Et alors, après ? Après, on le fait. Après, on surmonte sa peur viscérale des portes en verre, on va toquer fermement et on pose avec assurance sa demande sur le bureau.
Dans ma boîte, plutôt jeune et souple, ça a marché pour les 80%. Et aussi pour les 60%. Je ne m'étendrai pas sur les multiples bienfaits de cette situation sur ma qualité de vie et mon jeu de guitare, qui n'est maintenant pas sans évoquer Paco de Lucia boeufant avec Celso Machado, pour sûr. Je passerai sur l'inquiétude de ma mère, le regard désapprobateur de ma boulangère et voisine qui, elle, se lève à 4 heures six jours par semaine, pour me faire du bon pain frais - je ne lui en demande pourtant pas tant. Et bien sûr, sur l'attention permanente pour ne pas dépenser inutilement.
Ce sur quoi je veux m'étendre, c'est sur les conséquences inattendues et qui ne profitent pas au même camp.
D'abord, et c'était prévisible, personne n'a évidemment été embauché en complément. Aucun partage du temps de travail, donc, mais plutôt un tartinage de la tâche supplémentaire sur des tartines déjà bien lourdes.
Pour ce qui est du partage des richesse, là encore, on repassera car déjà qu'on m'a accordé cette énorme faveur d'être à 60%, faudrait pas non plus que je pense à être augmentée avant une bonne dizaine d'années.

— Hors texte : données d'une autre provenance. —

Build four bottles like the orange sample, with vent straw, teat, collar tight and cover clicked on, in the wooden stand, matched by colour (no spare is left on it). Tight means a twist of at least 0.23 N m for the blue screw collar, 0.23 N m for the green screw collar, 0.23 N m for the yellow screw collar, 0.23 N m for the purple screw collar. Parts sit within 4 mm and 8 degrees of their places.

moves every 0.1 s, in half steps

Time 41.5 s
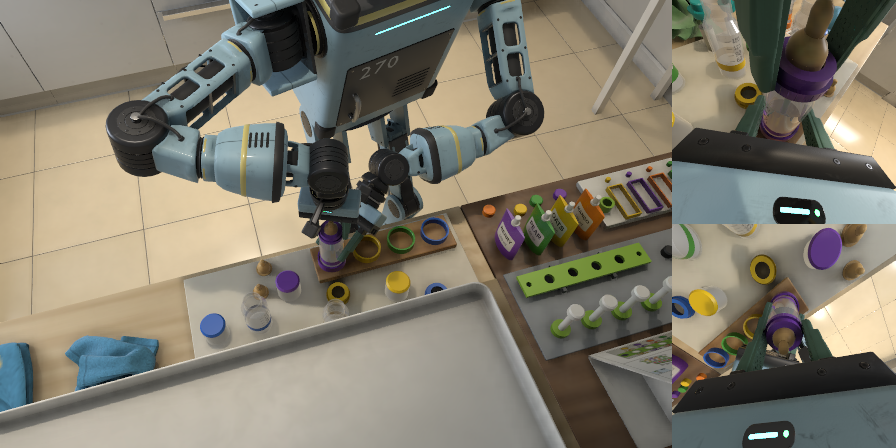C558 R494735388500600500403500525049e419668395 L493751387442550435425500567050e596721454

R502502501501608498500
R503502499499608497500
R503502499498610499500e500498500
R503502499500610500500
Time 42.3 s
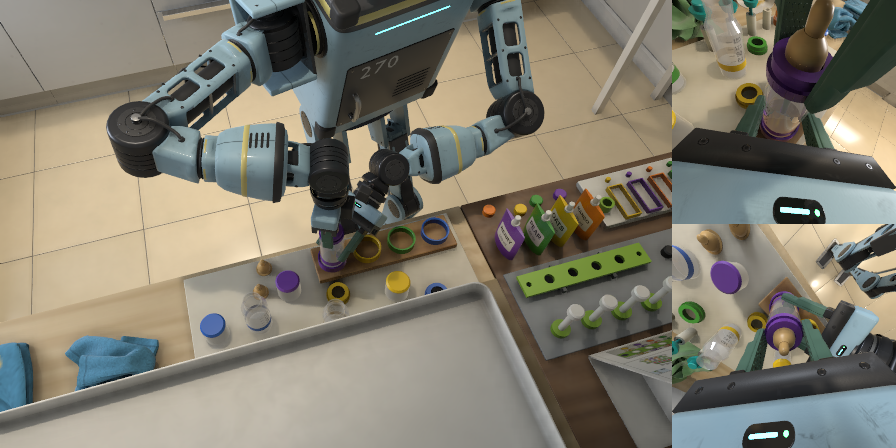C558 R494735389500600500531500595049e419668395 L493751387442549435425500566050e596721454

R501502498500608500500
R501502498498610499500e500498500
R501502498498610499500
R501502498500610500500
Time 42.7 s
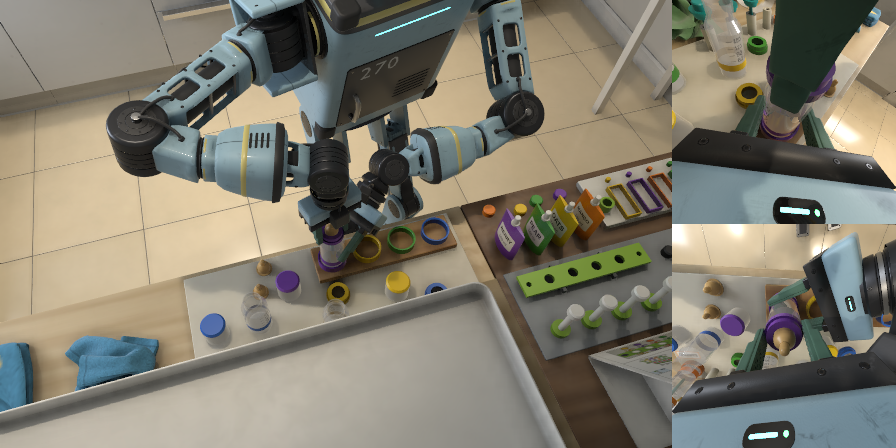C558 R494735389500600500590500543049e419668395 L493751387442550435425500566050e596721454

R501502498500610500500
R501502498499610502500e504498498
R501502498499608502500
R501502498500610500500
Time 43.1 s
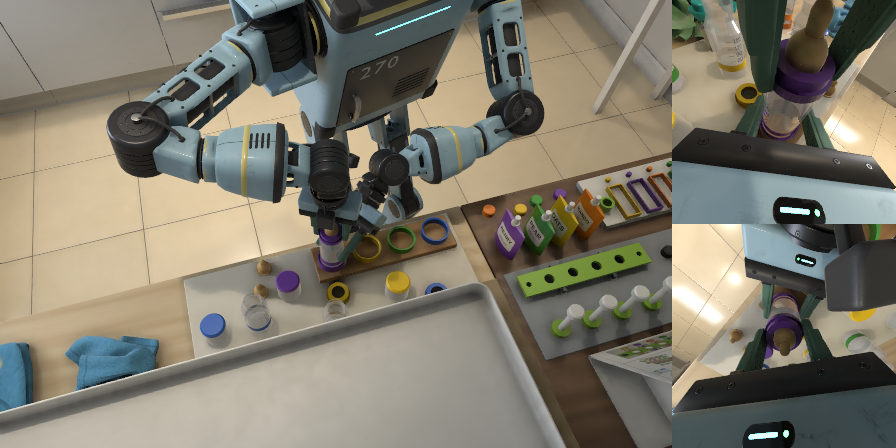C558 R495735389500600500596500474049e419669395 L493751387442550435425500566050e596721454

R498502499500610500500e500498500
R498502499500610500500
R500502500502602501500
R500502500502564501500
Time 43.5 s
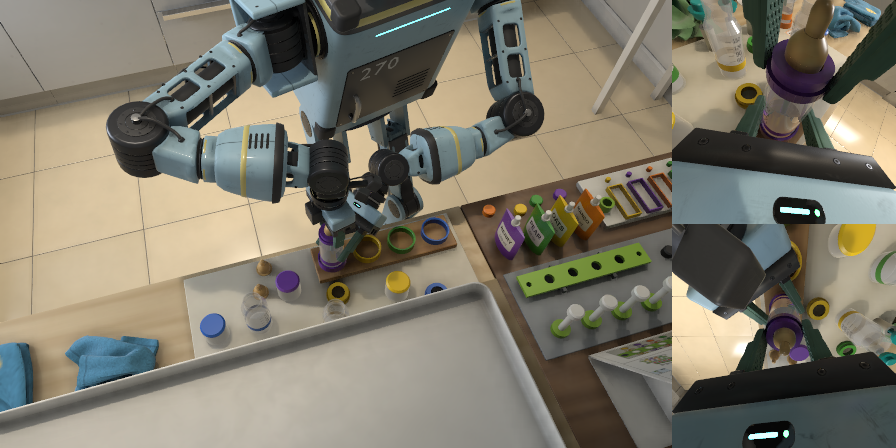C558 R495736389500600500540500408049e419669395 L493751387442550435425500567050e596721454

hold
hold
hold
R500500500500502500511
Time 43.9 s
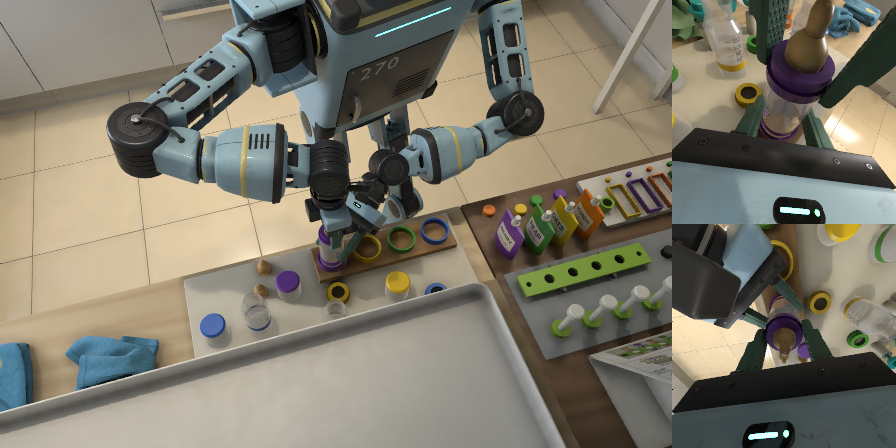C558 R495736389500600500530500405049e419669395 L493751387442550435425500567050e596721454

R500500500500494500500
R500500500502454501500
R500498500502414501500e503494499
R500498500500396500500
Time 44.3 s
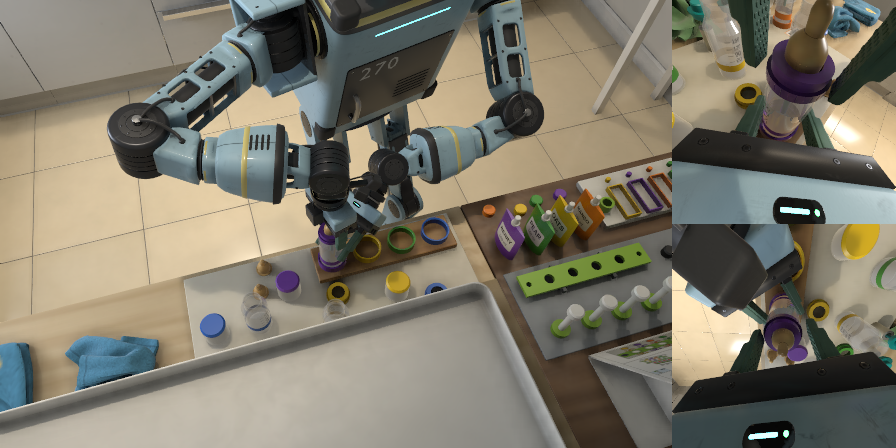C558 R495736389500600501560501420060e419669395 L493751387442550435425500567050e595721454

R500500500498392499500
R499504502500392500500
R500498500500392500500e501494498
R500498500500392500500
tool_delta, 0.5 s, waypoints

Ensuite, mes propres journées de travail... S'en sont retrouvées intensifiées. Pas de répit; quand on a raté un épisode de l'éternelle série à rebondissements de ma vie de bureau, il faut rattrapper! Alors on y va, on turbine, encore plus qu'avant quand c'était déjà dur à suivre. Pour comprendre les tenants et aboutissants, le pourquoi et le comment, de chacun des emails sans réponse et de chacun des messages pressants.

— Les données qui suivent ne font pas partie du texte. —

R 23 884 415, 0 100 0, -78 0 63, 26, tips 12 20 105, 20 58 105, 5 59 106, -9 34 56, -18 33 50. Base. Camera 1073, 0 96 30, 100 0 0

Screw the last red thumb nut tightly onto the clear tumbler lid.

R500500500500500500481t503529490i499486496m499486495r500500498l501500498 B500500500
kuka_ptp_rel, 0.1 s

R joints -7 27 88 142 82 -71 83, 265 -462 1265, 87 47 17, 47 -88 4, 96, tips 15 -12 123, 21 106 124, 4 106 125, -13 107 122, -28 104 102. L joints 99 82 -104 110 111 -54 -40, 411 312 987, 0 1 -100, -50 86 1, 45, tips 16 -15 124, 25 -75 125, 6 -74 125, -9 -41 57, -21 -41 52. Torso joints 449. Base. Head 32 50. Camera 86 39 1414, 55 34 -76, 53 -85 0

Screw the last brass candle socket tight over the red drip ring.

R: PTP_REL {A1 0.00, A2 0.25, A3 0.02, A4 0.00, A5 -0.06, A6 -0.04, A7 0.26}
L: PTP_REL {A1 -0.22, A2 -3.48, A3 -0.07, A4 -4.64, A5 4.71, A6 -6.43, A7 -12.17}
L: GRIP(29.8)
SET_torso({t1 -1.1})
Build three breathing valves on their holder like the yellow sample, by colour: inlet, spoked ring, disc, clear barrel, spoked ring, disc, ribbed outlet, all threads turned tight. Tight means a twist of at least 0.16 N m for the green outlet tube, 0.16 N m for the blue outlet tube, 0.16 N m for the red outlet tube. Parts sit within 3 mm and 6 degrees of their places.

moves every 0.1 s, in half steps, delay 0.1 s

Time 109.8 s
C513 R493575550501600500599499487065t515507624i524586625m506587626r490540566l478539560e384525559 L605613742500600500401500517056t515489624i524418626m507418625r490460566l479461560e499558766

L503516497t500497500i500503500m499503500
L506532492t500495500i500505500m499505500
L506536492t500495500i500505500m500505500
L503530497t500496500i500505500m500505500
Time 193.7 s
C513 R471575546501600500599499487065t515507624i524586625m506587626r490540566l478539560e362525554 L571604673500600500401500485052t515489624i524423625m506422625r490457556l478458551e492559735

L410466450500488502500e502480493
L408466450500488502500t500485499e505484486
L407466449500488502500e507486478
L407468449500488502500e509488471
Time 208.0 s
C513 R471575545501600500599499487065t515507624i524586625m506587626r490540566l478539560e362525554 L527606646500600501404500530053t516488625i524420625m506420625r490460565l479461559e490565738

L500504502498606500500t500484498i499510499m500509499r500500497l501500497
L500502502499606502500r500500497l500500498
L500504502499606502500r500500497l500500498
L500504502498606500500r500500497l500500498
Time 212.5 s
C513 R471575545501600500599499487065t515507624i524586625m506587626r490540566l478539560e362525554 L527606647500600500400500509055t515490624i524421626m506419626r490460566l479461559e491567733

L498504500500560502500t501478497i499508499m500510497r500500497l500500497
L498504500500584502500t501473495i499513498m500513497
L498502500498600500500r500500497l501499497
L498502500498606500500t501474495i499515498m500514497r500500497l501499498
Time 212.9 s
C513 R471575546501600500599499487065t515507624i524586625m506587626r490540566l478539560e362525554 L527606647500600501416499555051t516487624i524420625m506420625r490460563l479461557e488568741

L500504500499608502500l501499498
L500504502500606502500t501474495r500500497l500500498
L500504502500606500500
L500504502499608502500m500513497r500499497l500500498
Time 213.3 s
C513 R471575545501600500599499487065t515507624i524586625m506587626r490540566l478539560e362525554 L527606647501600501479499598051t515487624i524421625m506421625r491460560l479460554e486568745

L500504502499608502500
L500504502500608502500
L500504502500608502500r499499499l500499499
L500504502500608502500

Oui, car le travailleur à temps partiel (TPP) se sent coupable. Même si en échange de ses deux grasses matinées supplémentaires, il met maintenant de la margarine au lieu du beurre sur ses tartines. Et il peut, car son absence, c'est un manque à gagner pour l'employeur. Qui lui fait bien sentir. En conséquence de quoi, le TPP est plus rentable qu'avant. Il se donne plus, il est plus frais et plus motivé, il a mangé des vitamines dans ses bonnes fraises du jardin. Et le jour du coup de bourre vraiment affreux (vraiment affreux car la vie EST un éternel coup de bourre), rien n'empêche de le faire venir un jour de repos, payé en heures complémentaires, et non supplémentaires (non majorées, donc. Et encore, faut demander!)

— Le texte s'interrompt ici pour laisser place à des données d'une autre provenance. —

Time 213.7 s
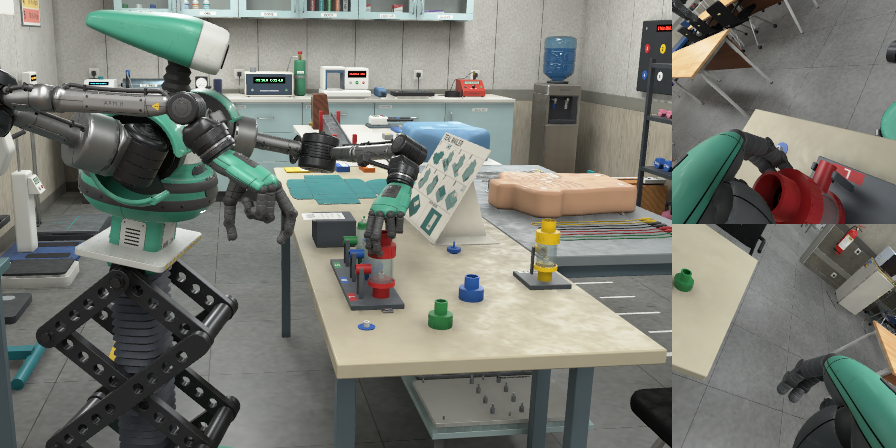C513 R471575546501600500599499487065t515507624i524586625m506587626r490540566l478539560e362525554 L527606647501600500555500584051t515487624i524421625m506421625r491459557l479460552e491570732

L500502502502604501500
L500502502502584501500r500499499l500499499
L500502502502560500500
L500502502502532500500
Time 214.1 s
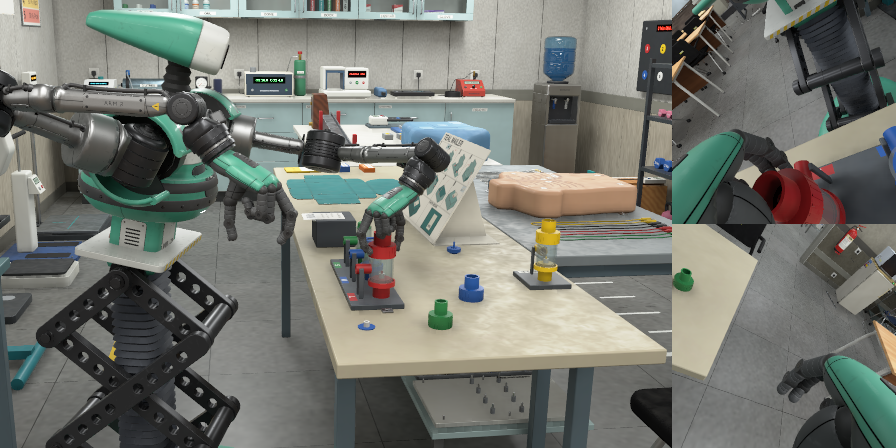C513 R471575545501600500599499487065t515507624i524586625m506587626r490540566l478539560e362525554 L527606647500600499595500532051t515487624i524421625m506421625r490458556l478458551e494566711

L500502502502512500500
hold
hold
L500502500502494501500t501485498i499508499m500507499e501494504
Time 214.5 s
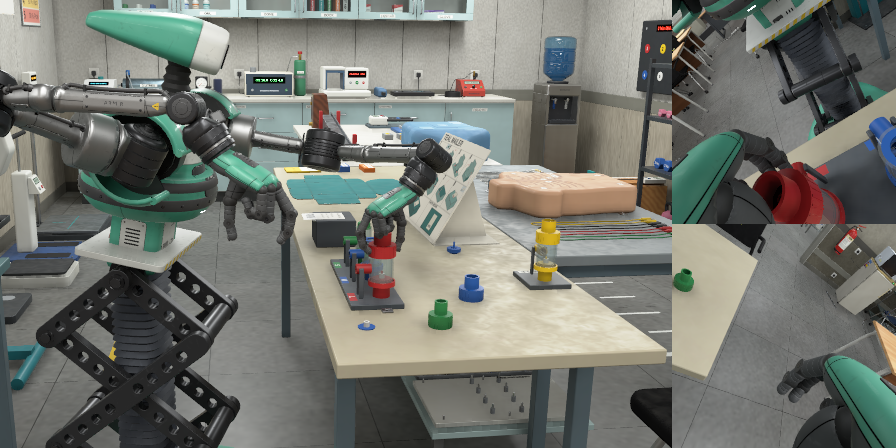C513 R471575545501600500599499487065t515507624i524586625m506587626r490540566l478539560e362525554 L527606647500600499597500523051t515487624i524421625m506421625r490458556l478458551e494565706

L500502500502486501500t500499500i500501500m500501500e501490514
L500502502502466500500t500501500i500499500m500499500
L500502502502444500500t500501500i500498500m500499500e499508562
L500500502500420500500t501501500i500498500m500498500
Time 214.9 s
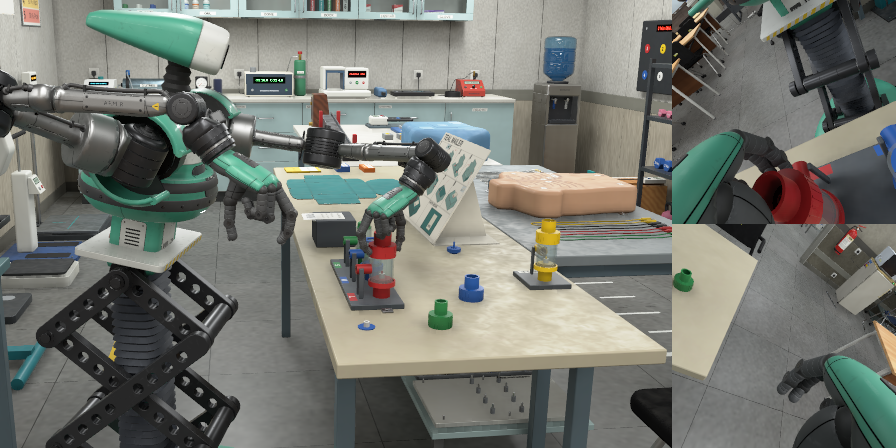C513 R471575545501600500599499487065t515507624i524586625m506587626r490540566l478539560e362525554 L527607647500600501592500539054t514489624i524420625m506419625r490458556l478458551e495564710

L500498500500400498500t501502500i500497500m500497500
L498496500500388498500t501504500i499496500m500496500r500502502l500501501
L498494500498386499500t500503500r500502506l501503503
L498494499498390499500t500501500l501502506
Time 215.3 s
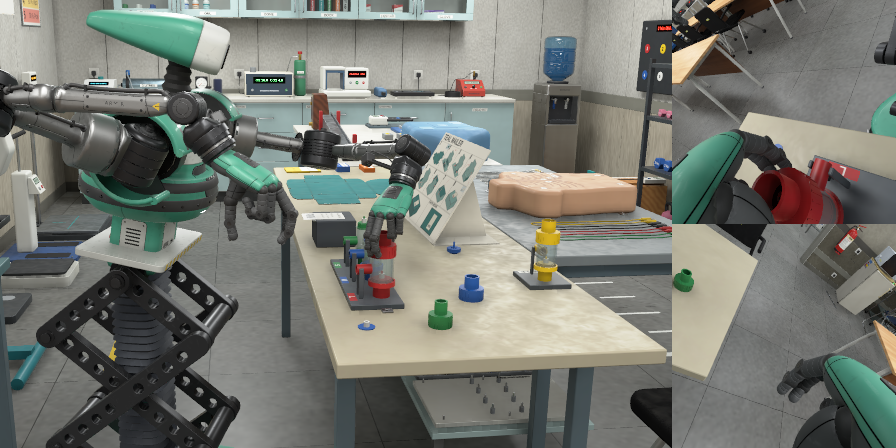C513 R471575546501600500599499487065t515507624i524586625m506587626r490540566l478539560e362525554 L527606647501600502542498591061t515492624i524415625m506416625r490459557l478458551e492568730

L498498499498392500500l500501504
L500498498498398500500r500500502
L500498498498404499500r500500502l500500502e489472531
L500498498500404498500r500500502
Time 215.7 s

Y'a donc pas longtemps à hésiter. Ami patron, lance-toi dans le temps partiel. Certains l'ont déjà bien compris, dans la grande distribution et le ménage par exemple. Il n'y a que des avantages pour toi.
Le travailleur, lui, se fera entuber ENCORE PLUS, mais pendant moins longtemps, certes.
C'est là tout le choix qu'on a en 2011.
Bon, pour la révolution, on en reparle.